With her only movie of the year being a voice role in Nickelodeon’s animated Wonder Park, you might have found yourself wondering whatever happened to the once-ubiquitous Alias actress. The answer is, seemingly, that she’s in the kitchen having a grand old time. And while so many people were busy stanning Chrissy Teigen’s comfort cooking and making celebrities out of the Bon Appétit test kitchen crew, a sleeping giant of celebrity chefs was lying in wait, slowly building up a fanbase with her low-res but immensely joy-bringing kitchen content.


Take, for example, a video of Garner making homemade bagels, which has picked up a well-earned 14 million views since it was posted in May. It starts with a sleepy-looking Garner dabbing as she says “good morning” and then casually prepping her bagels while the plucky music of the Great British Bake Off plays in the background. Her voice is soft and gentle, as though speaking to a baby (is this… ASMR?), as she talks through her own process just as we might in our own kitchens when we realize we might have messed up. While she waits, she sings to her bagels in the oven and pretends to read them a book.

She might have a beautiful kitchen and all the equipment we can dream of and plenty of cookbooks to reference, but even her bagels don’t turn out totally perfect. “Paul Hollywood, what does this mean?” she asks as she pokes at the bagel’s doughy interior. Still, per the title, the bagels turned out good enough for her: “You win some, you lose some. I squeaked out a W today. 🤗🏆👵🏼” Garner still eats them and offers them to her kids at the end.

In other videos, she makes oatmeal, tosses homemade pizza, roasts a chicken, tries a butter-softening hack, bakes chocolate bread, simmers raspberry preserves, and more. Jennifer Garner, please adopt us.

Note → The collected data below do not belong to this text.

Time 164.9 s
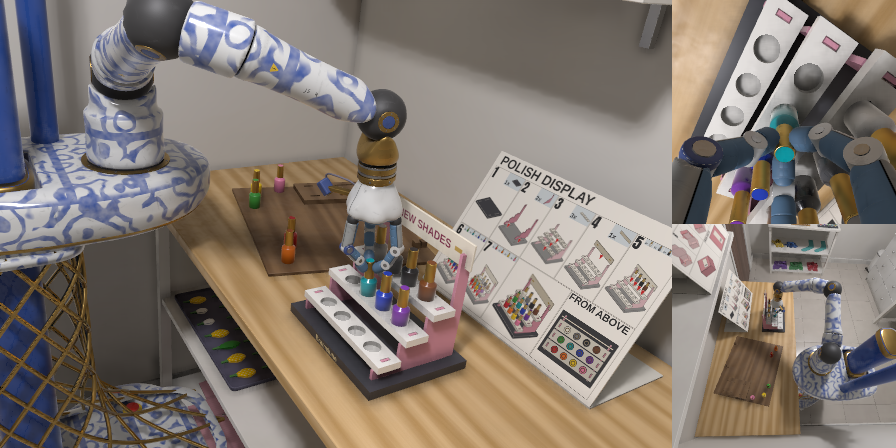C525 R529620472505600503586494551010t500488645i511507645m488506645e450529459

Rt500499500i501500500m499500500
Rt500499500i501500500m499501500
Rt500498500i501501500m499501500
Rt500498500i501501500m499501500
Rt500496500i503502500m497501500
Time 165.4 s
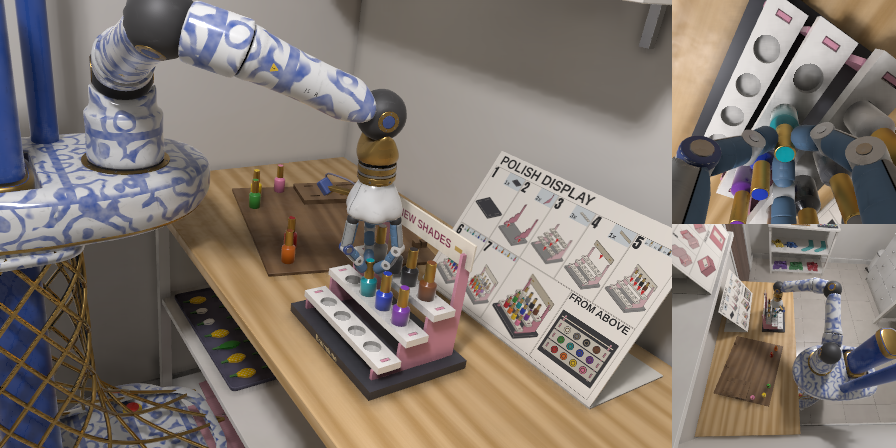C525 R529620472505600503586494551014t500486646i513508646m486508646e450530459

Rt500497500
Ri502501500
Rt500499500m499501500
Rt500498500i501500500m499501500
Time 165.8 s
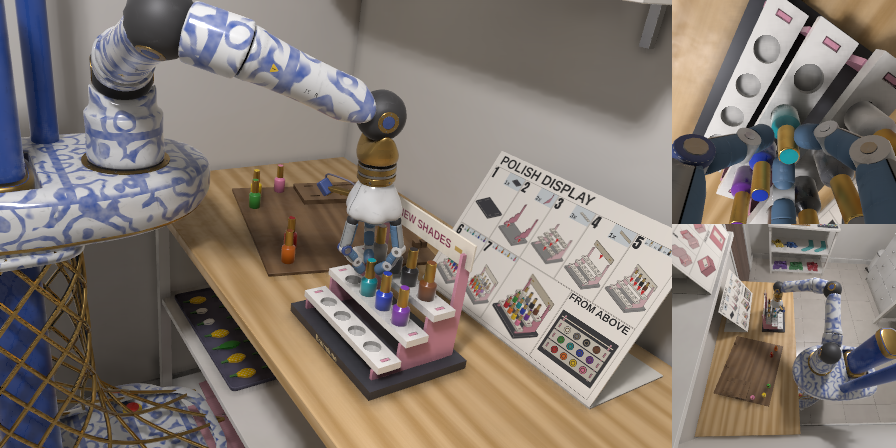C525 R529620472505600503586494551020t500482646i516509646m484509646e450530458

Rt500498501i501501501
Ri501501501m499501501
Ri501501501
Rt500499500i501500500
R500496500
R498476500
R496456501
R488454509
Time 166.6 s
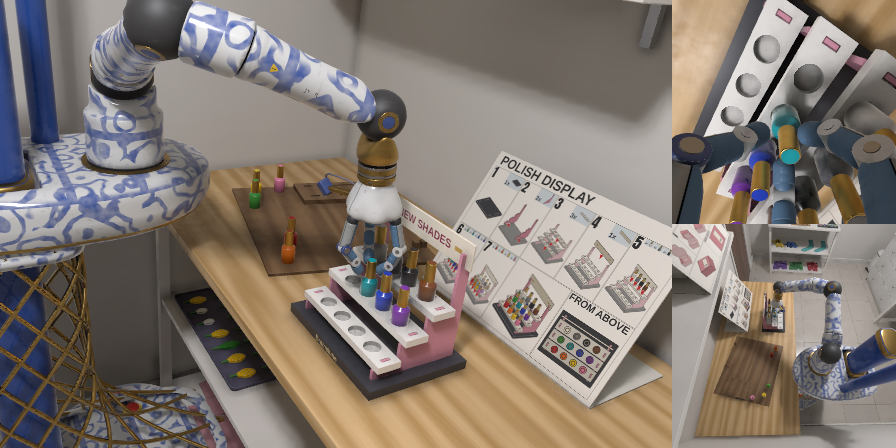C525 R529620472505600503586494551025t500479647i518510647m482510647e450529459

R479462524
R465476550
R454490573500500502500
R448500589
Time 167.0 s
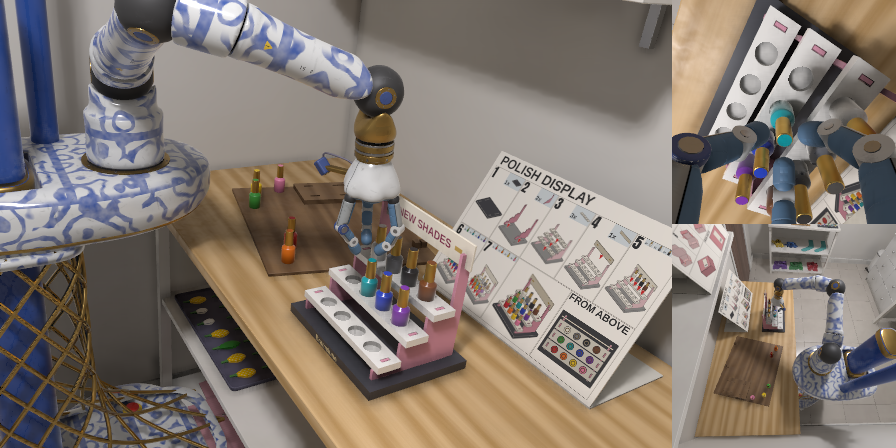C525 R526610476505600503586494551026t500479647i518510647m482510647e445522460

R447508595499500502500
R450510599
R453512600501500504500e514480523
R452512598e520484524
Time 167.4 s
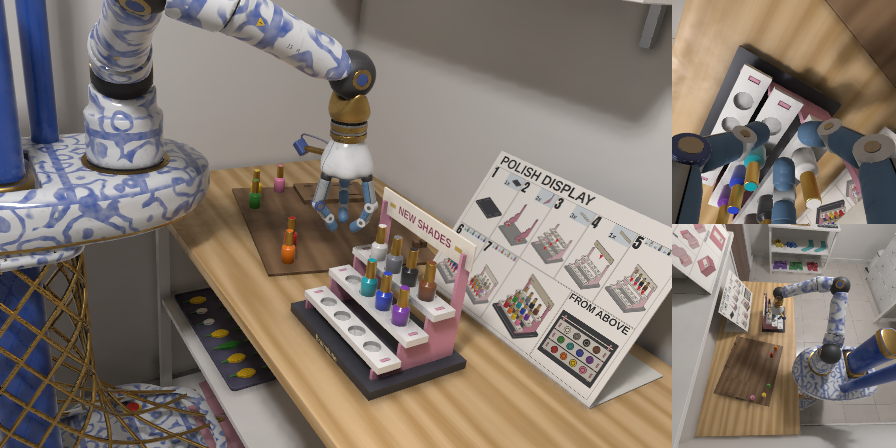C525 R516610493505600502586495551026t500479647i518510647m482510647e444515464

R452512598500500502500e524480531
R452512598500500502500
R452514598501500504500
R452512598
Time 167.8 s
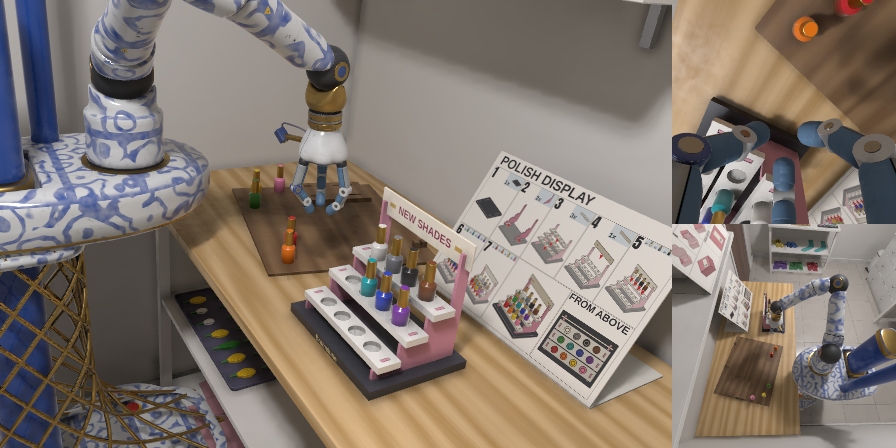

While most other celebrities have decided that YouTube is where it’s at—and honestly, they’re not totally wrong—Garner’s choice to stay on Facebook seems somehow more humanizing. Couple her uncool platform choice with her videos’ low production value (fairly low quality with little editing), and it feels like Jennifer Garner is making content for the everyman. Jennifer Garner is like your aunt or grandma who posts videos to Facebook with her iPhone, except she’s more famous and probably more gorgeous.

There are captions and on-screen notes, and the descriptions include not just links to recipes, but also ingredients and instructions interspersed with emoji, because Jennifer Garner clearly just wants you to succeed in the kitchen.

Facebook might be awful and its video interface undeniably terrible, but if you’re still using it, you might as well watch Jennifer Garner cook. Even if you make crappy bagels as a result, her videos will still put a smile on your face.